Justiça do Trabalho julgará contribuição de empresa para previdência privada

Compartilho notícia do Colendo TST em que aborda retenção de valores a previdência privada, esclareço que essa possibilidade se dá no caso dos contratos de trabalho em vigor, ou seja, quem está aposentado já não consegue essa tutela jurisdicional pela Justiça do Trabalho. Aqueles empregados que estão em final de carreira, vale a pena pensar sobre a possibilidade de discutir direitos trabalhistas antes da aposentadoria, pela possibilidade de incluir no polo passivo o plano de previdência privada, no caso a Petros, para retenção de valores da cota empregador.
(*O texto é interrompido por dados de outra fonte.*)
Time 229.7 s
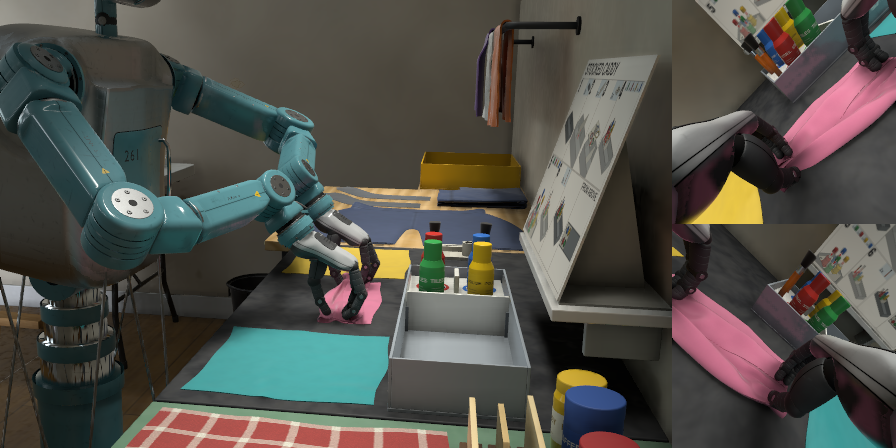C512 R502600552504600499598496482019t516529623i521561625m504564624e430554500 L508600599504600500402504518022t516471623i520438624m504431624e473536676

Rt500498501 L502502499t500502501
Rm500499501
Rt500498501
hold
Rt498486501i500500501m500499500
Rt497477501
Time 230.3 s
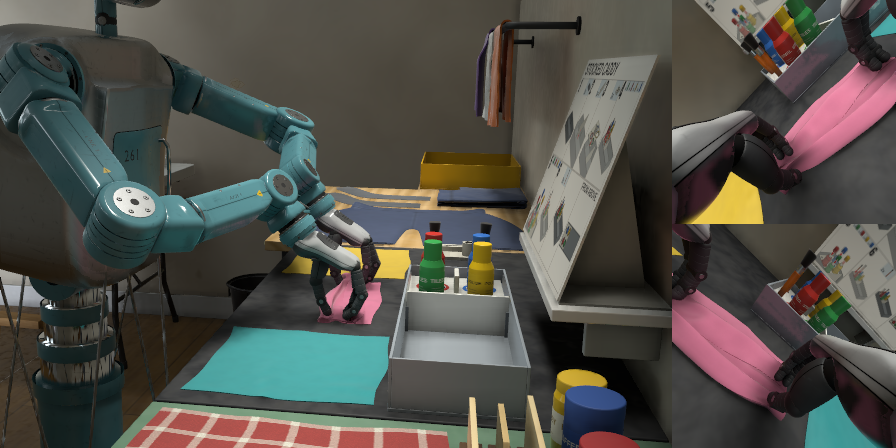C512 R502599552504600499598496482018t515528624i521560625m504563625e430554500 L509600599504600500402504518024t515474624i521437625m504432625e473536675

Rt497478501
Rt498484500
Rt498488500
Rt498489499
Um abraço e espero comentários de vocês. Carmela Grüne

 

A ação é contra a empresa, e não em desfavor da entidade de previdência privada.

A Oitava Turma do Tribunal Superior do Trabalho declarou a competência da Justiça do Trabalho para julgar o pedido de um eletricitário para que a Cemig Geração e Transmissão S.A. contribua com valores para a previdência privada calculados sobre as diferenças salariais reconhecidas em juízo. A situação jurídica se distingue da que ocorre quando o empregado cobra da entidade de previdência privada o recebimento da complementação de aposentadoria, hipótese em que a competência é da Justiça Comum.

Competência

O juízo da 22ª Vara do Trabalho de Belo Horizonte deferiu ao eletricitário o pagamento de diferenças salariais relativas às progressões horizontais na carreira e à integração dos abonos de desempenho na remuneração. No entanto, declarou a incompetência da Justiça do Trabalho para julgar o pedido de que a empresa contribuísse para a conta do empregado na Forluz, entidade de previdência privada dos empregados da Cemig, em relação aos créditos reconhecidos judicialmente.

O Tribunal Regional do Trabalho da 3ª Região (MG) manteve a sentença, por entender que qualquer matéria relativa a complementação de aposentadoria deve ser julgada pela Justiça Comum. O fundamento do TRT foram as decisões do Supremo Tribunal Federal nos recursos extraordinários (REs) 586453 e 583050, em que o Plenário afastou a competência da Justiça do Trabalho por não haver relação trabalhista entre o associado e a entidade de previdência privada.

TST

No exame do recurso de revista, a relatora, ministra Maria Cristina Peduzzi, explicou que a diretriz fixada pelo Supremo se restringe à competência nos casos em que se discute o benefício da complementação de aposentadoria a ser pago pela entidade de previdência privada, e não se estende às contribuições devidas pelo empregador.

A ministra assinalou que cabe à Justiça do Trabalho julgar o recolhimento das contribuições devidas pelo empregador à previdência privada em relação às diferenças salariais deferidas em juízo. Esse entendimento, segundo a relatora, foi adotado pela Subseção I Especializada em Dissídios Individuais (SDI-1) do TST no processo E-ED-RR-10318-57.2015.5.03.0018, que tratou de caso semelhante. A SDI-1 é o órgão responsável por unificar a jurisprudência entre as Turmas do Tribunal.

Por unanimidade, a Oitava Turma deu provimento ao recurso e determinou o retorno do processo ao TRT, para prosseguir no julgamento.